Видите ли, – сказал я, – по-моему, нет верующих или неверующих людей. Есть только желающие верить и желающие не верить.
Одна из сквозных тем Хармса и Кафки – тема невозможности действия, невозможности поступка. В «Сельском враче» (1917) Кафки врач никого не врачует, землемеру не дают мерить землю в «Замке». Точно так же герои Хармса страдают оттого, что надо что-то написать, но написать-то как раз они и не могут. В исповедальном рассказе «Утро» (1931) герой сидит, захотелось курить, осталось всего четыре папиросы, хорошо бы оставить три на утро…
Я просил Бога о чуде, чтобы я понял, что мне нужно написать. Я просил Бога о каком-то чуде. Да-да, надо чудо.

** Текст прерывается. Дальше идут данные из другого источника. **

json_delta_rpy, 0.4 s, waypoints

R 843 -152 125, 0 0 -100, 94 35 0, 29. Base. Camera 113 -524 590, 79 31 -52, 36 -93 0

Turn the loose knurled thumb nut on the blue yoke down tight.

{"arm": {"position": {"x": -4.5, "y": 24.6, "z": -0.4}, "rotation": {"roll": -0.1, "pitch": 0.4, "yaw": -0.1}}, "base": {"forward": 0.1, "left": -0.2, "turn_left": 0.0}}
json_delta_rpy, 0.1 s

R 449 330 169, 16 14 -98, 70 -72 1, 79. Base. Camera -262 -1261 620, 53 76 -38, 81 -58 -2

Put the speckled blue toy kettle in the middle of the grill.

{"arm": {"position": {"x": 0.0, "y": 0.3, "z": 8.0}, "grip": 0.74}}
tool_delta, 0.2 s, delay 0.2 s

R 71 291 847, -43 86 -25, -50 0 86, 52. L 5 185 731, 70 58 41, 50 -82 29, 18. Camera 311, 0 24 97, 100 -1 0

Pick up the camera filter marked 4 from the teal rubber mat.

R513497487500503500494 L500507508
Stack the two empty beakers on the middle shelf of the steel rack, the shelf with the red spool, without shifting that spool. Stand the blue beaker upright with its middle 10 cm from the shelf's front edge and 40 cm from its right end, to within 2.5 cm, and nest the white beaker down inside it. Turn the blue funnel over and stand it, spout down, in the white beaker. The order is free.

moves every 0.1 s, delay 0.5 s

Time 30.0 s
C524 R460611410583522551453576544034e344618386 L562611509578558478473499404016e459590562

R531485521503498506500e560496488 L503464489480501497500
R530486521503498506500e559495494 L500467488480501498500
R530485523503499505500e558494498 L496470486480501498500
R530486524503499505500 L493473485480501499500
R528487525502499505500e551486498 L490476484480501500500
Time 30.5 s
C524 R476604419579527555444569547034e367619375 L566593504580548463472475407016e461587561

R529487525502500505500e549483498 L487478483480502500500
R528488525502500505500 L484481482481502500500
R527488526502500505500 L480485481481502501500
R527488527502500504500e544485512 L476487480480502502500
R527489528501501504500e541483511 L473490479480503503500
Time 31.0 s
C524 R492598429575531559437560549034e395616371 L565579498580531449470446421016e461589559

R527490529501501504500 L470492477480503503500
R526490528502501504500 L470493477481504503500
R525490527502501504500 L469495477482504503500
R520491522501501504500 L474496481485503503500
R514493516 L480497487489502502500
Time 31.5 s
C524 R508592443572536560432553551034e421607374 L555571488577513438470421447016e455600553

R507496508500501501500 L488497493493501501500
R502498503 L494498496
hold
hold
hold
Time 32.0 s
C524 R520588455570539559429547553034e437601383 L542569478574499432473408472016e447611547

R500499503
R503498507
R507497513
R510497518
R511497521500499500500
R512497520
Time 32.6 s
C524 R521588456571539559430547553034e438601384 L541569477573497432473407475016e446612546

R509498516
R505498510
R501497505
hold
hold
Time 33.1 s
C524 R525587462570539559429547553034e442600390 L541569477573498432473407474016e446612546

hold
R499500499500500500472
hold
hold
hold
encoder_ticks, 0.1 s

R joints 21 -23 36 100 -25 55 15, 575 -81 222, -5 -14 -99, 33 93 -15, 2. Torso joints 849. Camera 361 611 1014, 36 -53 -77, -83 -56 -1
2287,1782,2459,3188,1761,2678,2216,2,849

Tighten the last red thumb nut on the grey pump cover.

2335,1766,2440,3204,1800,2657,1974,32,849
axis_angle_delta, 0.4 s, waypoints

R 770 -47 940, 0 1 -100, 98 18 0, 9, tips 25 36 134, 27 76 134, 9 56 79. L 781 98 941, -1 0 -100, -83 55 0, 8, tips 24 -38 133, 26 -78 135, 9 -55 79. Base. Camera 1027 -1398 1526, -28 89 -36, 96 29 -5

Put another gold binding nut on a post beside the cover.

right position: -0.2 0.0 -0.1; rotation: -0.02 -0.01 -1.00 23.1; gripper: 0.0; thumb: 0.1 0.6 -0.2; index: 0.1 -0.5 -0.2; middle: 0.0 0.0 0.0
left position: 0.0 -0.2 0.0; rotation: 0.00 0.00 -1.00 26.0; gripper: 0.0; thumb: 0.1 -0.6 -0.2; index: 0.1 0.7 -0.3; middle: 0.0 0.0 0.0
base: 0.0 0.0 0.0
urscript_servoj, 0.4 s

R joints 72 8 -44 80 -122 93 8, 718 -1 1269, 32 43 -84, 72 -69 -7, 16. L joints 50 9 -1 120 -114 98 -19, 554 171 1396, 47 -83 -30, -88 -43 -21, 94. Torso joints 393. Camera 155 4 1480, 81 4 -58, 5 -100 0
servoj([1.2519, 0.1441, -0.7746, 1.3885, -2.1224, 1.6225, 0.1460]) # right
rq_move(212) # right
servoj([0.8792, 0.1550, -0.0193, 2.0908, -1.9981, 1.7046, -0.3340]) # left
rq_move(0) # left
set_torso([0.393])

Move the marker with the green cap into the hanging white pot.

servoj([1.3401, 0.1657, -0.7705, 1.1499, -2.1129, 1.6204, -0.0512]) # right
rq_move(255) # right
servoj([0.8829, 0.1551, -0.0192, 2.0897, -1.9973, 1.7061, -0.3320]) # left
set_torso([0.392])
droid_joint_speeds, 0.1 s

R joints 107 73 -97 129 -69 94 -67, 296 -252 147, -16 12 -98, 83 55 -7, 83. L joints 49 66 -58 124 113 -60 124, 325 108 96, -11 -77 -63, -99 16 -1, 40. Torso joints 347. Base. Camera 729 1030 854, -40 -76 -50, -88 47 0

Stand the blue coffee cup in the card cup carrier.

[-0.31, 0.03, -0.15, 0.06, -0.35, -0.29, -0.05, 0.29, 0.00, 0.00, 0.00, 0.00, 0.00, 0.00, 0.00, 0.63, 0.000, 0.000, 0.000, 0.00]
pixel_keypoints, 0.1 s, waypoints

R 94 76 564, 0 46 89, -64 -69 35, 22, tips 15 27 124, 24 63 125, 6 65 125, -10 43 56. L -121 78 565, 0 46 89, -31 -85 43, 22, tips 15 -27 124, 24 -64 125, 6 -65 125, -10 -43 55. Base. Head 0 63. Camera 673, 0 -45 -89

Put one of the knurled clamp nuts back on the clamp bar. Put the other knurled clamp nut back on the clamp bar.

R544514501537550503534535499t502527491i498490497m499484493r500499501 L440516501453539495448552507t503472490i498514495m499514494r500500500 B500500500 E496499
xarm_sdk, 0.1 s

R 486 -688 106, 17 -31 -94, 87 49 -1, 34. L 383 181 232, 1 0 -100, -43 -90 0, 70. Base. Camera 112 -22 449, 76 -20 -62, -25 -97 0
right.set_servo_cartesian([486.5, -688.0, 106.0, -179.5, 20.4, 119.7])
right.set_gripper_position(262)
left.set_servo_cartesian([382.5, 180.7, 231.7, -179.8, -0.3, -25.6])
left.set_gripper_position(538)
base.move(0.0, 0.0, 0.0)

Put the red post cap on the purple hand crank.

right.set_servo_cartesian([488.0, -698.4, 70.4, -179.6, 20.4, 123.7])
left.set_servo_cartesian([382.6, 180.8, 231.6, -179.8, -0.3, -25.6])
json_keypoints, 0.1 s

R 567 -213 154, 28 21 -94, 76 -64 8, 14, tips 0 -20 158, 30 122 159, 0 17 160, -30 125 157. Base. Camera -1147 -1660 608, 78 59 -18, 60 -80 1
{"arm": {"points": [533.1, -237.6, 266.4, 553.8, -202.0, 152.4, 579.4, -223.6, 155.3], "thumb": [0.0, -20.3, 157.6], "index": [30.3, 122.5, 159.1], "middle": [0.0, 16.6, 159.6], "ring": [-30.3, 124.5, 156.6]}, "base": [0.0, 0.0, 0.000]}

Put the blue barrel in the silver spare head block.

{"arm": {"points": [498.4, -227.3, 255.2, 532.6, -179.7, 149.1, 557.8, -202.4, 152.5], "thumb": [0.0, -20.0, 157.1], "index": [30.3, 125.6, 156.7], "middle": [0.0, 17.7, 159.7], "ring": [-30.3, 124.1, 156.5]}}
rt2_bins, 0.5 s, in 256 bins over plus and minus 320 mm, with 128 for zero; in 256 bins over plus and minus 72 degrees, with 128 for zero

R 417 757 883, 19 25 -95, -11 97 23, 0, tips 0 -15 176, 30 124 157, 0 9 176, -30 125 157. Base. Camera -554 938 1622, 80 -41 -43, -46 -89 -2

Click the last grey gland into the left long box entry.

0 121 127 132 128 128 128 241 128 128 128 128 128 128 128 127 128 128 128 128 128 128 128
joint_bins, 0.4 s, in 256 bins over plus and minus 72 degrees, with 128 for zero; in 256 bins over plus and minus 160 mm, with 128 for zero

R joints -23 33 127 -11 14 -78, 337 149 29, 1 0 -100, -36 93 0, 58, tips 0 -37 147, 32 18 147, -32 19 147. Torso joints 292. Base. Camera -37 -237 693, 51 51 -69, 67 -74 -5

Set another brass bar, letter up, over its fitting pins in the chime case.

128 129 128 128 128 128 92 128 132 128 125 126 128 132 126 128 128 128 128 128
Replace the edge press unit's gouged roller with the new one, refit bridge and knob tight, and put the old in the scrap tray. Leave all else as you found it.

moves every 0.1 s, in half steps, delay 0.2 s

Все равно, какое чудо.
И герой рассказа «Старуха» пытается написать рассказ – о чудотворце, который не творил чудес, ему достаточно было осознания, что он может сотворить чудо. Его выселили из квартиры, хотя он мог избежать этого выселения, его переселили в сарай, хотя он мог сделать этот сарай кирпичным домом, и так он и умер, не сотворив ни одного чуда.
Мучительная тоска по чуду, мучительная жажда чуда, чуда в религиозном смысле, библейского, необъяснимого, незаслуженного, никак не связанного с земным поведением, пронизывает всего Хармса. И в «Старухе» это чудо поразительным образом происходит. Оно приходит, как часто у Хармса, в сниженном виде: из-за съеденных сырых сарделек у героя случается понос. Пока он в поезде бежит осуществлять насущную необходимость, тут-то у него чемодан со старухой и крадут.
Немало разных вариантов ответа на вопрос, что, собственно, есть эта старуха. По одной точке зрения, старуха – вообще советская власть. Не случайно появляется у Аксенова в гениальном рассказе «Рандеву» Смердящая Дама. Эта Смердящая Дама символизирует собой любую власть – власть мира, власть смерти, власть тела и так далее. И страшный ужас этой телесной власти герой сбрасывает. Пусть через непристойность, через абсурд, в конце концов, через обсценность, но он ее сбрасывает:
Никогда, никогда он не поцелует даже краешек платья этой Дамы. …знай – прикоснешься к ней и уже не уйдешь, высосет из тебя ум и честь, и юную ловкость, и талант, и твою любовь. Лучше погибнуть!
Может быть, в этом наше утешение.
И у Хармса есть замечательное утешение. Странным образом доктор всегда и у Хармса, и у Кафки является носителем конечной мудрости. Это восходит к Фаусту, доктор всегда такая фигура, которая знает ответ. Оставшийся без названия рассказ Хармса удивительным образом повторяет фабулу «Сельского врача». Героя Кафки вызывают к юноше, у которого на бедре гнойная язва, полная червей, и доктор понимает, что не может юношу спасти, может только утяжелить его страдания. И у Хармса мечется на постели полупрозрачный юноша, а рядом рыдает кто-то, видимо мать, и стоит кто-то в крахмальном воротничке, видимо доктор. Или, как можем мы подумать, пастор. Юноша спрашивает: «Доктор, скажите мне откровенно: я умираю?» И доктор, а на самом деле, конечно, Хармс, ухмыляясь, отвечает ему прекрасной фразой: «Ваше положение таково, что понять вам его невозможно».
Это звучит страшновато, но вместе с тем утешительно. Когда в эпоху торжествующего абсурда, торжествующей дикости, торжествующего дворника, разорванной традиции, утраты смысла нам кажется, что положение наше безнадежно, что положение наше таково, что мы его осознать не можем, – это значит, возможность чуда для нас остается всегда.